Isaac Asimov Presents The Great SF Stories 8
- First edition cover
- Editors: Isaac Asimov Martin H. Greenberg
- Cover artist: Oliviero Berni
- Language: English
- Series: Isaac Asimov Presents The Great SF Stories
- Genre: Science fiction
- Publisher: DAW Books
- Publication date: November 1982
- Publication place: United States
- Media type: Print (hardback & paperback)
- Preceded by: Isaac Asimov Presents The Great SF Stories 7 (1945)
- Followed by: Isaac Asimov Presents The Great SF Stories 9 (1947)

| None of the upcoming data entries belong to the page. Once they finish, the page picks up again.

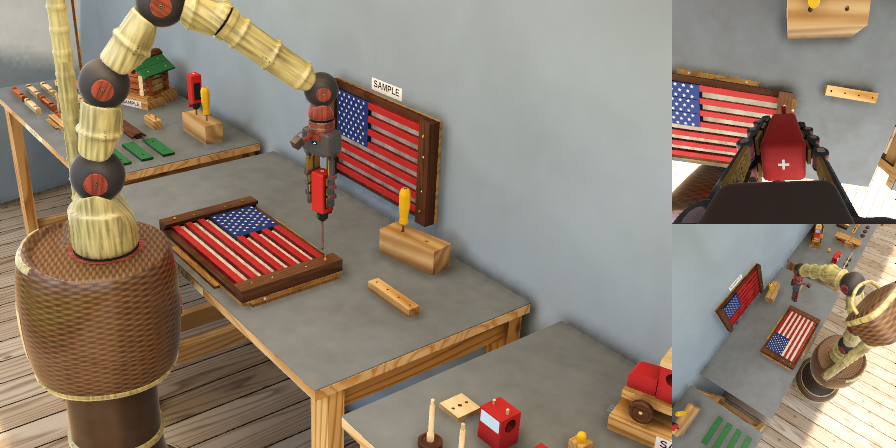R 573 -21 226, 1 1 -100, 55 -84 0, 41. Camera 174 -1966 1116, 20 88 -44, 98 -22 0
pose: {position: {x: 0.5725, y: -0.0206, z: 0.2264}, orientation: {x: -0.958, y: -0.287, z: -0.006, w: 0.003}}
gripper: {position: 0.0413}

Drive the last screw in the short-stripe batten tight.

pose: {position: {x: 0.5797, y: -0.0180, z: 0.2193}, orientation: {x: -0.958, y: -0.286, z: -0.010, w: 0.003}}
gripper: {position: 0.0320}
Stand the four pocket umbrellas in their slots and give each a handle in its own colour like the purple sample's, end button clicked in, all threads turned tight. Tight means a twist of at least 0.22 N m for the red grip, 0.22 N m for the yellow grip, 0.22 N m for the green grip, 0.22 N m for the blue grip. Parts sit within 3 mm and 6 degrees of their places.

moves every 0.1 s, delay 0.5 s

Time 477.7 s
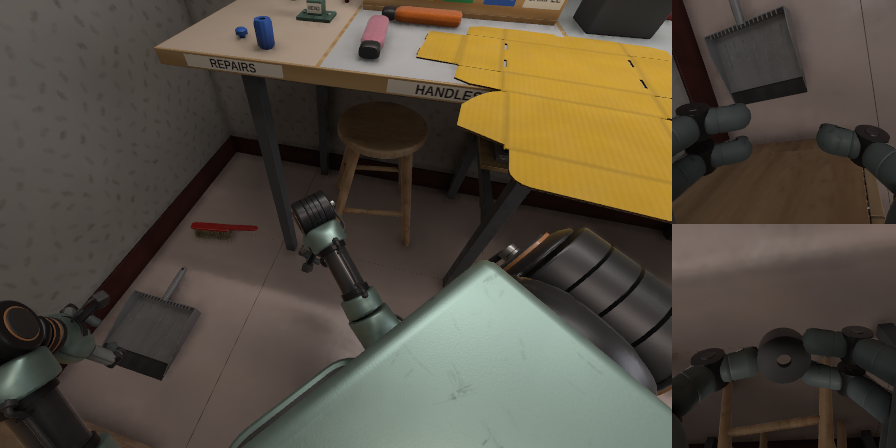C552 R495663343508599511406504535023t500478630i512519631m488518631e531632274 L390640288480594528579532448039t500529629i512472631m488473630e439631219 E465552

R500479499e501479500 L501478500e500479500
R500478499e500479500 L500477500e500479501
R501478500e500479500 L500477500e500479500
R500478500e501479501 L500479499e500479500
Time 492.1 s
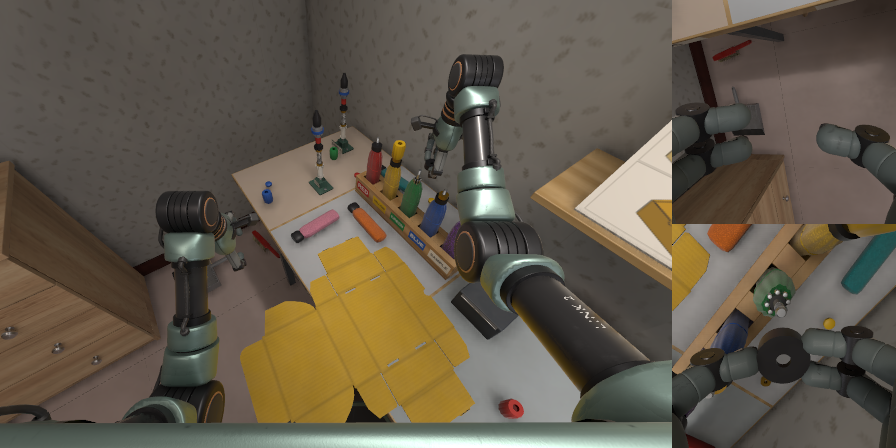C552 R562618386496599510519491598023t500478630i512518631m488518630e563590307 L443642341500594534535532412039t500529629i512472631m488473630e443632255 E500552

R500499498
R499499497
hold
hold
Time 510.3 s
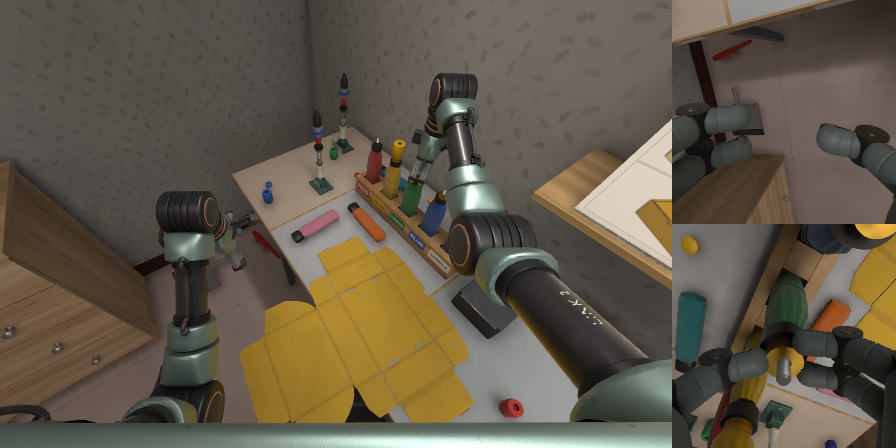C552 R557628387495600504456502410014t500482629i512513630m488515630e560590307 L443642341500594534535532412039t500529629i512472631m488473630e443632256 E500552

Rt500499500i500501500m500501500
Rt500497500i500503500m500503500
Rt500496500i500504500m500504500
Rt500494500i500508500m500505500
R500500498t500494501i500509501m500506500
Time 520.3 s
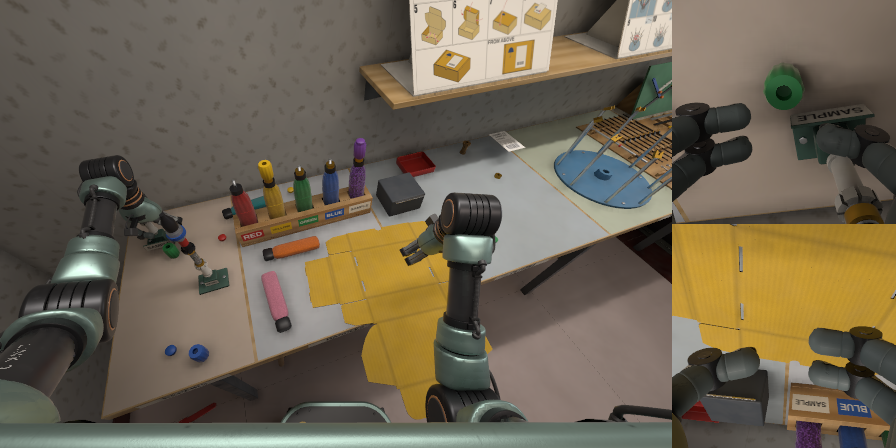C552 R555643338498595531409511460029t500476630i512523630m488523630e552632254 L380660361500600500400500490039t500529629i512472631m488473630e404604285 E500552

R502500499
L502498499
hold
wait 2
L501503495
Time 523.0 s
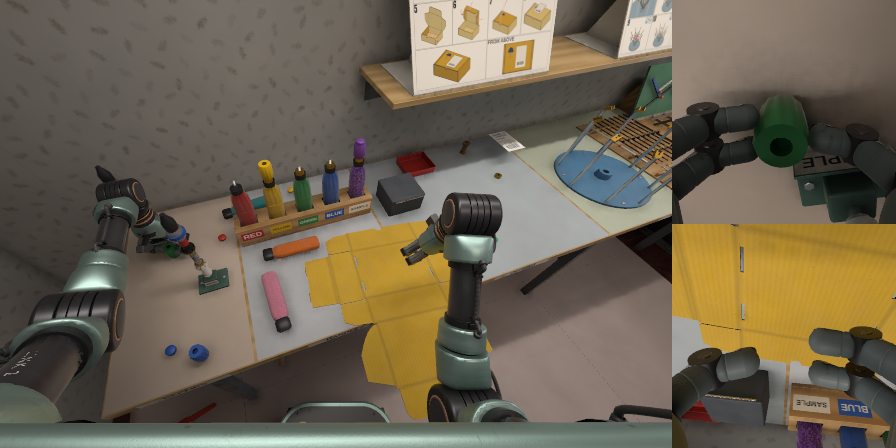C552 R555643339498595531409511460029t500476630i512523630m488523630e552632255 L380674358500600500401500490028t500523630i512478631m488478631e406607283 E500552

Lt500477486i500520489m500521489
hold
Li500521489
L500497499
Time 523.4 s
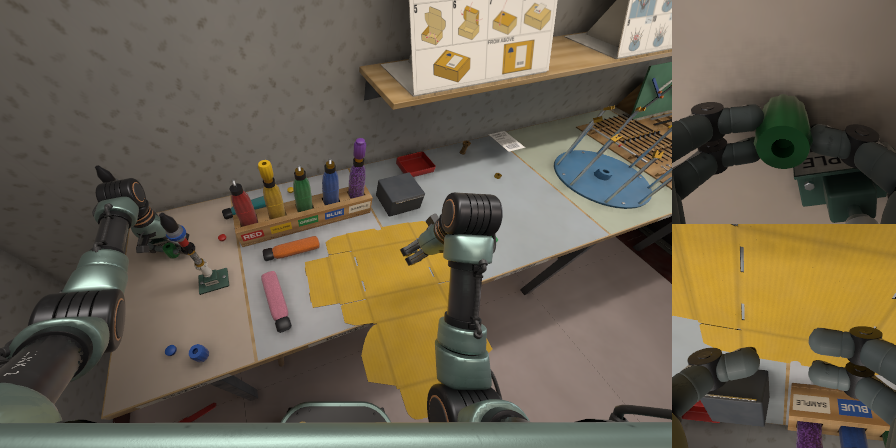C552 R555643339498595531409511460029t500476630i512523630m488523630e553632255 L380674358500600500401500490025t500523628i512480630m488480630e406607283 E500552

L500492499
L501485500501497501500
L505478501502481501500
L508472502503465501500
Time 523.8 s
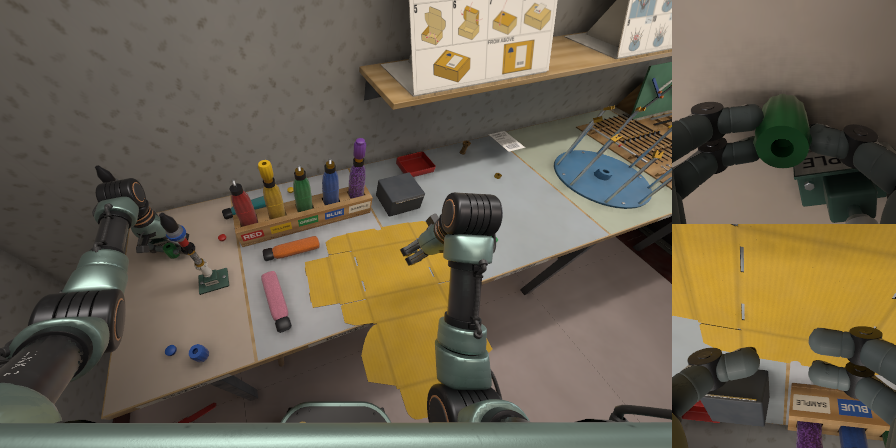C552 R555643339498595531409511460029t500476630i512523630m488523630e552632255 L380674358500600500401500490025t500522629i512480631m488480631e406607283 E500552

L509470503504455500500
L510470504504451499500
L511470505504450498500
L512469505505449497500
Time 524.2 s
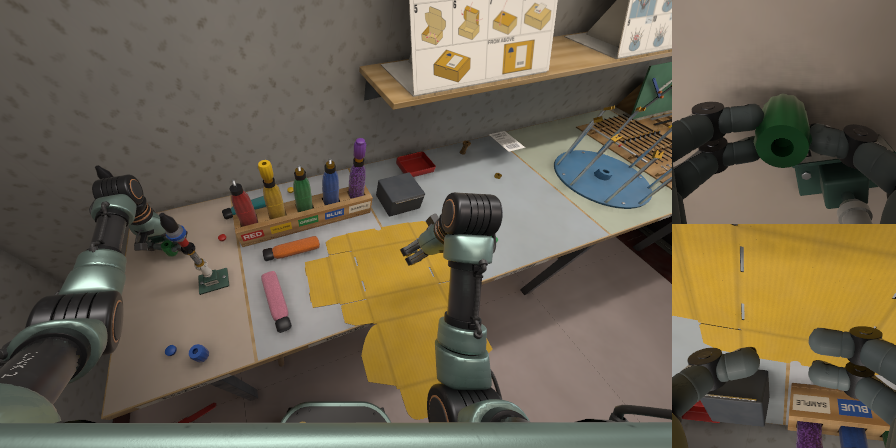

= Isaac Asimov Presents The Great SF Stories 8 (1946) =

1982 science fiction story collection edited by Isaac Asimov and Martin H. Greenberg

Isaac Asimov Presents The Great SF Stories 8 (1946) is an English language science fiction story collection, edited by Isaac Asimov and Martin H. Greenberg. It is part of a series which attempts to list the great science fiction stories from the Golden Age of Science Fiction. They date the Golden Age as beginning in 1939 and lasting until 1963. The book was later reprinted as the second half of Isaac Asimov Presents The Golden Years of Science Fiction, Fourth Series with the first half being Isaac Asimov Presents The Great SF Stories 7 (1945).

This volume was originally published by DAW books in November 1982.

== Stories ==
- "A Logic Named Joe" by Will F. Jenkins
- "Memorial" by Theodore Sturgeon
- "Loophole" by Arthur C. Clarke
- "The Nightmare" by Chan Davis
- "Rescue Party" by Arthur C. Clarke
- "Placet is a Crazy Place" by Fredric Brown
- "Conqueror's Isle" by Nelson S. Bond
- "Lorelei of the Red Mist" by Ray Bradbury and Leigh Brackett
- "The Million Year Picnic" by Ray Bradbury
- "The Last Objective" by Paul A. Carter
- "Meihem in ce Klasrum" by Dolton Edwards
- "Vintage Season" by Lawrence O'Donnell
- "Evidence" by Isaac Asimov
- "Absalom" by Henry Kuttner
- "Mewhu's Jet" by Theodore Sturgeon
- "Technical Error" by Arthur C. Clarke

==Reception==
Isaac Asimov Presents The Great SF Stories 8 came in 13th in the 1983 Locus Award for Best Anthology.